Unggahan-unggahan kanal Liana Ners dan Sinau Hurip itu menyuarakan kisah kasih Allah. ODGJ, yang secara menyakitkan terputus dari jalinan cerita masyarakat sekitarnya, dirangkul kembali oleh mereka. Pesan materinya jelas: kisah kasih Allah tidak berhenti pada diri mereka, tapi diteruskan kepada orang-orang yang mereka layani.


demikian pesan Paus, meneguhkan setiap cerita seperti yang dibagikan kanal Liana Ners dan Sinau Hurip.


Belajar dari pesan Paus, Ferdian Paleka, Indira Kalistha, serta inspirasi kanal Liana Ners dan Sinau Hurip, bukankah kita seharusnya sudah tahu cerita macam apa yang layak dibagi? Jika mampu, bisa saja kita melanjutkan kisah Liana Ners dan Sinau Hurip.
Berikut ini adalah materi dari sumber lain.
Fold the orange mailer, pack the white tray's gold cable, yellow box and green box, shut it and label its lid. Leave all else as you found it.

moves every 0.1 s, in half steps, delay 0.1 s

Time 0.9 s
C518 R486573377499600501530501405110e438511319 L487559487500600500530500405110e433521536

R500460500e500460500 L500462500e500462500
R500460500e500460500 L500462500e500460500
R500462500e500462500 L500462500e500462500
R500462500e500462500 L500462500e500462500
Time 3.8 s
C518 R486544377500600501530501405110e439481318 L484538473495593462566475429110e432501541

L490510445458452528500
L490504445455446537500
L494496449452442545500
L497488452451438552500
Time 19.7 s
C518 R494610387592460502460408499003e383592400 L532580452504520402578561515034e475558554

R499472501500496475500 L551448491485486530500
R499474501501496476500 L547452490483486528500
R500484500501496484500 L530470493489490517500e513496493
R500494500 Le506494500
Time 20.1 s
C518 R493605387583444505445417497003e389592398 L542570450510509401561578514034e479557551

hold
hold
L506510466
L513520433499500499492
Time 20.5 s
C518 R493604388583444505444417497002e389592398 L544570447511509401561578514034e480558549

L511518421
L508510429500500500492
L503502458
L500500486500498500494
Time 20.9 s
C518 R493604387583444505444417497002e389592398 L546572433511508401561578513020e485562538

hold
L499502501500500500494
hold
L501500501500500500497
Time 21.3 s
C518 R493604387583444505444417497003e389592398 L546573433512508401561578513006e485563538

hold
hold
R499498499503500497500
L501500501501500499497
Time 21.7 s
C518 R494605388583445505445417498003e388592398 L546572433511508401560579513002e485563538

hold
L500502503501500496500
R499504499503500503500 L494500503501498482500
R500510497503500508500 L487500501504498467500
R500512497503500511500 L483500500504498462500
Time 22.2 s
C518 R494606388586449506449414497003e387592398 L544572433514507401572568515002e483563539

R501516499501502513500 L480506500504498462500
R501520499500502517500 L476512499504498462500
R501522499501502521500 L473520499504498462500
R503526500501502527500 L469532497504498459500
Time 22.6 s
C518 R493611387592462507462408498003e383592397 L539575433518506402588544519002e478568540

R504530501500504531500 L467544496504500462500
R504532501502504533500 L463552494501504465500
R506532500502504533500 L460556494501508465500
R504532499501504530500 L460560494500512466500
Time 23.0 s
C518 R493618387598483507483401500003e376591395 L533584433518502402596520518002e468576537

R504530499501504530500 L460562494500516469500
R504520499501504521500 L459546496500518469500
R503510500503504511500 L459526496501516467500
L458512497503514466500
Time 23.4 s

Kita pun memiliki kisah tersendiri yang dapat melanjutkan jalinan kisah kemanusiaan kita. Semakin jauh kisah baik itu terjalin, kita boleh berharap bahwa anak cucu pun masih dapat ikut mendengarkannya. ***




Catatan Penulis:
1. Tulisan ini dibuat sebagai materi lomba menulis opini yang diselenggarakan oleh Komsos KWI (Komisi Komunikasi Sosial Konferensi Waligereja Indonesia)
2. Tulisan ini belum berjodoh dengan panitia.
3. Atas izin panitia, penulis mengunggah ke blog pribadi penulis supaya dapat dibaca oleh lebih banyak orang.